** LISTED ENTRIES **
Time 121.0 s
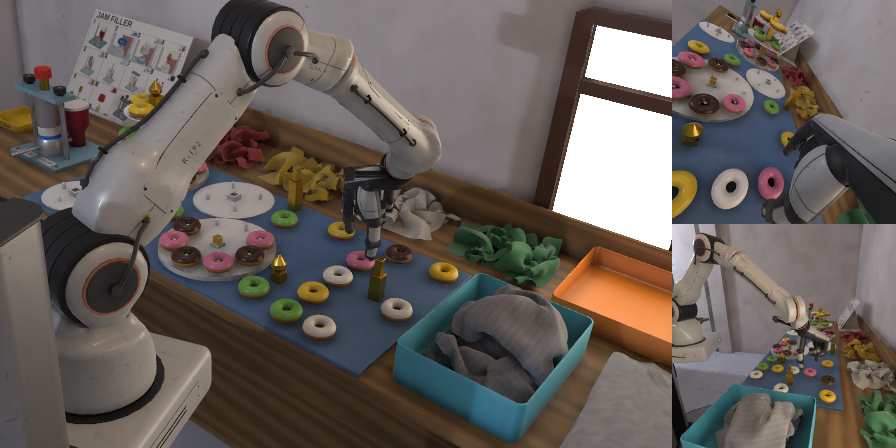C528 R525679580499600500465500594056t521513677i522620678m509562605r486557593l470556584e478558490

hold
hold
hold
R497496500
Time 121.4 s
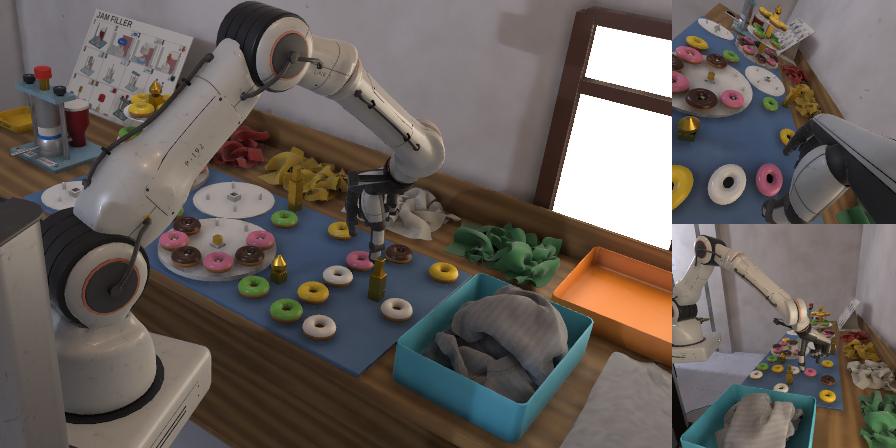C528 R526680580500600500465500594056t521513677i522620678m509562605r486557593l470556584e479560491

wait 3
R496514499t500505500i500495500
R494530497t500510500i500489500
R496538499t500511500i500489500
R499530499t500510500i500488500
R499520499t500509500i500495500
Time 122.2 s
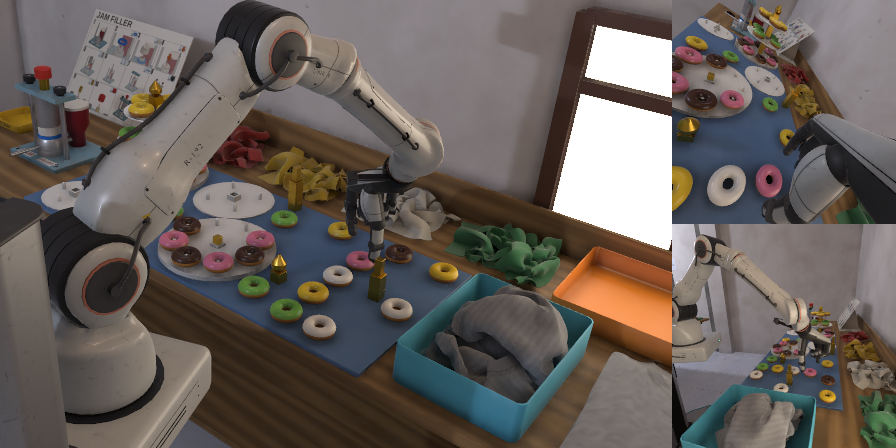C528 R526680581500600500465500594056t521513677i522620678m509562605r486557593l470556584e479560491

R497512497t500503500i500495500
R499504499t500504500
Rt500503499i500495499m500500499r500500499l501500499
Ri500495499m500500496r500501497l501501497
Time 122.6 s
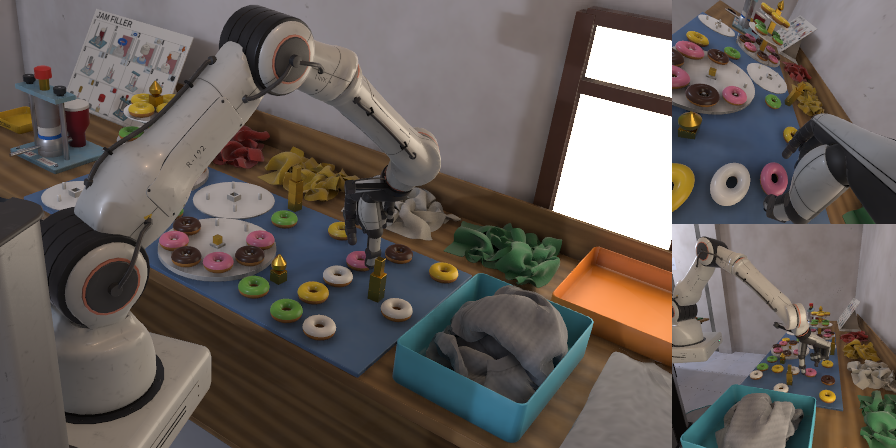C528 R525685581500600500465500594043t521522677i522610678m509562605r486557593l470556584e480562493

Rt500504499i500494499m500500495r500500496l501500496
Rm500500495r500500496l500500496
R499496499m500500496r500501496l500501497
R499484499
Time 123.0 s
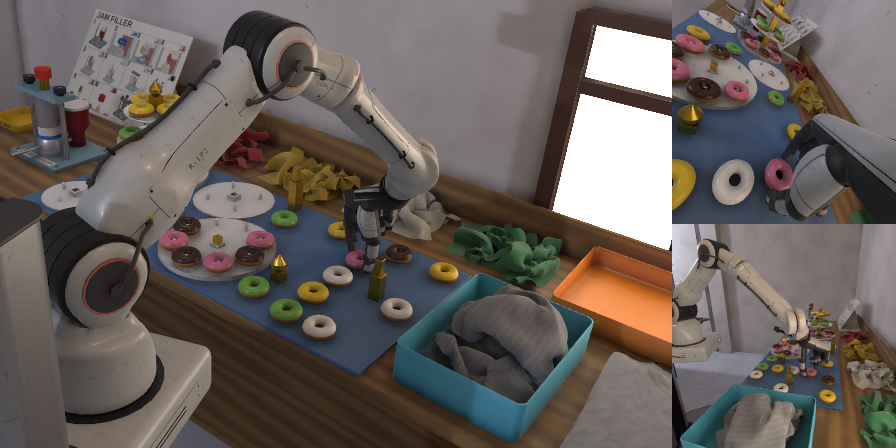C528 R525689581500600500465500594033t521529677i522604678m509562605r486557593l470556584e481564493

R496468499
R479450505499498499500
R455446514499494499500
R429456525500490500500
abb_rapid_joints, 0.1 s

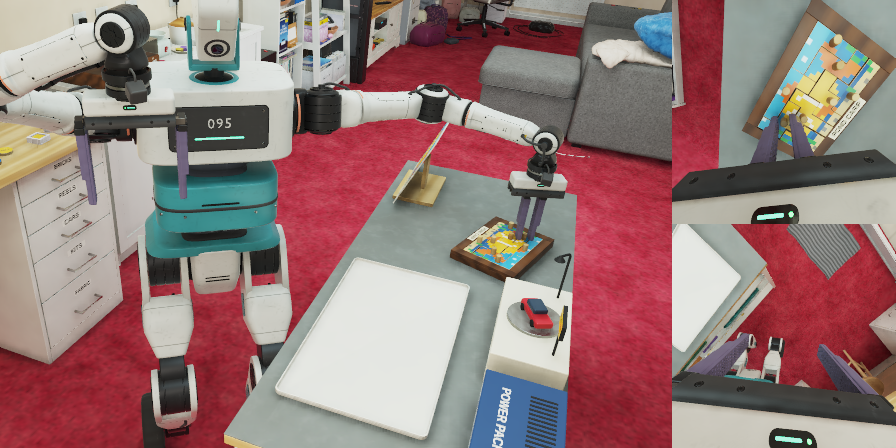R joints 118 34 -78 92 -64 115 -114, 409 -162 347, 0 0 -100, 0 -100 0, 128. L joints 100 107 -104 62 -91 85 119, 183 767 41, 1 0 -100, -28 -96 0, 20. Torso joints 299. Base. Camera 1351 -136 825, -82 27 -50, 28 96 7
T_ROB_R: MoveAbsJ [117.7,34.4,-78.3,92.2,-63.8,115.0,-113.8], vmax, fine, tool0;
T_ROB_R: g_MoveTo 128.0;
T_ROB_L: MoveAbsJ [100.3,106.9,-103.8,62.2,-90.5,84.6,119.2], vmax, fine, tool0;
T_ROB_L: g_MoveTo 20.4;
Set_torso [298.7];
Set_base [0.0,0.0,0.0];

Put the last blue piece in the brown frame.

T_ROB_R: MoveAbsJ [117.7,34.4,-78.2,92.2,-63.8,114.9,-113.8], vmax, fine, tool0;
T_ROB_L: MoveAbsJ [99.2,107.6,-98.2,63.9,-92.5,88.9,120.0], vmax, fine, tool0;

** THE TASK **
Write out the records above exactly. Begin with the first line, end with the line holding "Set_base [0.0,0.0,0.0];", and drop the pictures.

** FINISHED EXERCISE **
Time 121.0 s
C528 R525679580499600500465500594056t521513677i522620678m509562605r486557593l470556584e478558490

hold
hold
hold
R497496500
Time 121.4 s
C528 R526680580500600500465500594056t521513677i522620678m509562605r486557593l470556584e479560491

wait 3
R496514499t500505500i500495500
R494530497t500510500i500489500
R496538499t500511500i500489500
R499530499t500510500i500488500
R499520499t500509500i500495500
Time 122.2 s
C528 R526680581500600500465500594056t521513677i522620678m509562605r486557593l470556584e479560491

R497512497t500503500i500495500
R499504499t500504500
Rt500503499i500495499m500500499r500500499l501500499
Ri500495499m500500496r500501497l501501497
Time 122.6 s
C528 R525685581500600500465500594043t521522677i522610678m509562605r486557593l470556584e480562493

Rt500504499i500494499m500500495r500500496l501500496
Rm500500495r500500496l500500496
R499496499m500500496r500501496l500501497
R499484499
Time 123.0 s
C528 R525689581500600500465500594033t521529677i522604678m509562605r486557593l470556584e481564493

R496468499
R479450505499498499500
R455446514499494499500
R429456525500490500500
abb_rapid_joints, 0.1 s

R joints 118 34 -78 92 -64 115 -114, 409 -162 347, 0 0 -100, 0 -100 0, 128. L joints 100 107 -104 62 -91 85 119, 183 767 41, 1 0 -100, -28 -96 0, 20. Torso joints 299. Base. Camera 1351 -136 825, -82 27 -50, 28 96 7
T_ROB_R: MoveAbsJ [117.7,34.4,-78.3,92.2,-63.8,115.0,-113.8], vmax, fine, tool0;
T_ROB_R: g_MoveTo 128.0;
T_ROB_L: MoveAbsJ [100.3,106.9,-103.8,62.2,-90.5,84.6,119.2], vmax, fine, tool0;
T_ROB_L: g_MoveTo 20.4;
Set_torso [298.7];
Set_base [0.0,0.0,0.0];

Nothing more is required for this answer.